National Cancer Institute Projects
D4CG and the PCDC are an important part of a national data sharing ecosystem through the National Cancer Institute’s Childhood Cancer Data Initiative (CCDI). We are proud to contribute to the CCDI’s efforts to improve cancer prevention, treatment, quality of life, and survivorship and to ensure that researchers learn from every child with cancer.
CCDI Data Federation
With a collaborative group of institutions, we are working to make the multiple data commons involved in CCDI able to interoperate by developing and implementing a common harmonized data model and API for queries across the PCDC, St.
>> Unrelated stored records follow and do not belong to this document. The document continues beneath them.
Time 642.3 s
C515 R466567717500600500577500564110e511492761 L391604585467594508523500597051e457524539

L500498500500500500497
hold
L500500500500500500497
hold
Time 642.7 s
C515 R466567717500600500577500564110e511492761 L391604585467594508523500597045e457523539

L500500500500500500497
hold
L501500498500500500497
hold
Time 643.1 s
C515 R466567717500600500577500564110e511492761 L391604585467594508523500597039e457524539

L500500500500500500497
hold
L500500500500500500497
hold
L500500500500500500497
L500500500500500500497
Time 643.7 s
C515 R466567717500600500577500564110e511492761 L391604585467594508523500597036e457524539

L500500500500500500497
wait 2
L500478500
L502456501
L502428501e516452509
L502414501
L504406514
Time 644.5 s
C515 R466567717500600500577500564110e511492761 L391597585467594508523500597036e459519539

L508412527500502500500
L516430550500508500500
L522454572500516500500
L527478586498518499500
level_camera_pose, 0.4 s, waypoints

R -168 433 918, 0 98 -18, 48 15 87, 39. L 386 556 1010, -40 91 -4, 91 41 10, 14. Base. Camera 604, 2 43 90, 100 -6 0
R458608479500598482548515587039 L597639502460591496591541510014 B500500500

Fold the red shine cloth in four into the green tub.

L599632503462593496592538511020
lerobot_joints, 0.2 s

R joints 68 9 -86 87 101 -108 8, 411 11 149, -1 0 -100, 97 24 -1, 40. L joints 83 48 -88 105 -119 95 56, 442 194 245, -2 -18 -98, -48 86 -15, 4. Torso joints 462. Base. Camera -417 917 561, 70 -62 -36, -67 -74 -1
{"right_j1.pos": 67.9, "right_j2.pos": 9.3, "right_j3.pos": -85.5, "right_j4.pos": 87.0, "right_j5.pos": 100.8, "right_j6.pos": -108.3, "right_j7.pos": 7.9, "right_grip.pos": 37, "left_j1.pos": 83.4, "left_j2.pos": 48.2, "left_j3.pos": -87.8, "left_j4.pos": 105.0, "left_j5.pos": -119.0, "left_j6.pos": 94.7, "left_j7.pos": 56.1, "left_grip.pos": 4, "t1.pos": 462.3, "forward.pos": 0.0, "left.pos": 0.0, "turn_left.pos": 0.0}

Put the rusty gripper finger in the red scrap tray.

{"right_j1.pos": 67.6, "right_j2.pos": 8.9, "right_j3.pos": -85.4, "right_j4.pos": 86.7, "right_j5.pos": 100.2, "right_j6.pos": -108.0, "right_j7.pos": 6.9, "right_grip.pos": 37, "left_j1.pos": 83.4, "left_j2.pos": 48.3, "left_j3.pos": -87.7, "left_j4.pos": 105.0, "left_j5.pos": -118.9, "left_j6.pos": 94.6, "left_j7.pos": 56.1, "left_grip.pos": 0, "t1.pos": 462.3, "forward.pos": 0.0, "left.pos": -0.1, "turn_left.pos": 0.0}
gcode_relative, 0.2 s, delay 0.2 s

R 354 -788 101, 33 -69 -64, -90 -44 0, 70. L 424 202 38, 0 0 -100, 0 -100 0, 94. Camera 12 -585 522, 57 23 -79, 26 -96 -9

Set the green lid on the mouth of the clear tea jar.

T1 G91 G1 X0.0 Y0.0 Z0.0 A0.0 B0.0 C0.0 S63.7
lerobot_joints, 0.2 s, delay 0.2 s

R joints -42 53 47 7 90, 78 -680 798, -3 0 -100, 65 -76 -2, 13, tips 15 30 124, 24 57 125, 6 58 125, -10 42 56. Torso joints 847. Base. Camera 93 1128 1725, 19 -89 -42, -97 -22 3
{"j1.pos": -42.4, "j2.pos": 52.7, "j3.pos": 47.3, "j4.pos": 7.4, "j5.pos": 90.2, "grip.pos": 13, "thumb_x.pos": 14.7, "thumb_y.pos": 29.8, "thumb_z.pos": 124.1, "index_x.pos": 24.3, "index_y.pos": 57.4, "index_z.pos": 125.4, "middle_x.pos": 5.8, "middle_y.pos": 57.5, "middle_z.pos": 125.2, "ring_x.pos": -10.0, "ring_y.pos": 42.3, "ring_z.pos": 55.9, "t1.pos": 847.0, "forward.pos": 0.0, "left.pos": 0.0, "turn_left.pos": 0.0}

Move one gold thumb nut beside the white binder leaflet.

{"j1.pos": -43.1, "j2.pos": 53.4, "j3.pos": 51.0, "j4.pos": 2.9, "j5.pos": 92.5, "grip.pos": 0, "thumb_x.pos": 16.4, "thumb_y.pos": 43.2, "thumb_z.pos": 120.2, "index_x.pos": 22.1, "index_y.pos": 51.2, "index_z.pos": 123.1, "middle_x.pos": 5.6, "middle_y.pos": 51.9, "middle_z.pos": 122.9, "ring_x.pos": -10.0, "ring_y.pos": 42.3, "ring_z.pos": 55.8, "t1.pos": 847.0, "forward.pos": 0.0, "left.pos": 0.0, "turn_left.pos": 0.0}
Jude, Seven Bridges, and the Gabriella Miller Kids First Data Resource Center.
We have received $722,292 in funding for this project, 100% of which is financed with federal money.
C3DC
We are participating in developing the Childhood Clinical Data Commons (C3DC), a data node of the CCDI that will act as the primary source of individual-level data describing participants’ demographic and clinical characteristics. C3DC will interoperate with other CCDI data type-specific nodes such as genomics, imaging, and proteomics.
We have received $1,039,349 in funding for this project with an Option Period to extend for additional funding in an amount of $823,921. The total anticipated budget for this project is $1,863,270, 100% of which is financed with federal money.
Past Projects
CCDH
The Center for Cancer Data Harmonization (CCDH) was developed to drive the interoperability and accessibility of the data within the NCI Cancer Research Data Commons (CRDC). From 2019-2021, D4CG co-led the development of the CCDH alongside four other institutions, with a focus on community development and data model harmonization.
PCDC-H
In 2022 we concluded an 18-month project which established the foundations for integrating the PCDC with the NCI Cancer Research Data Commons (CRDC). By developing and mapping data to a common PCDC-H data model aligned with the NCI Thesaurus, we made it possible to link PCDC data with data in other CRDC nodes across the country, creating a robust, integrated resource for pediatric cancer research.
DI-Cubed
In partnership with Leidos Biomedical, in 2019 we developed a process for integrating radiology images into a data commons as part of the NCI Data Integration and Imaging Informatics (DI-Cubed) Project. Our pilot project tested the feasibility of linking image data to clinical data in a commons environment and serving this information to researchers in real time, with the INRG Data Commons serving as the paradigm system.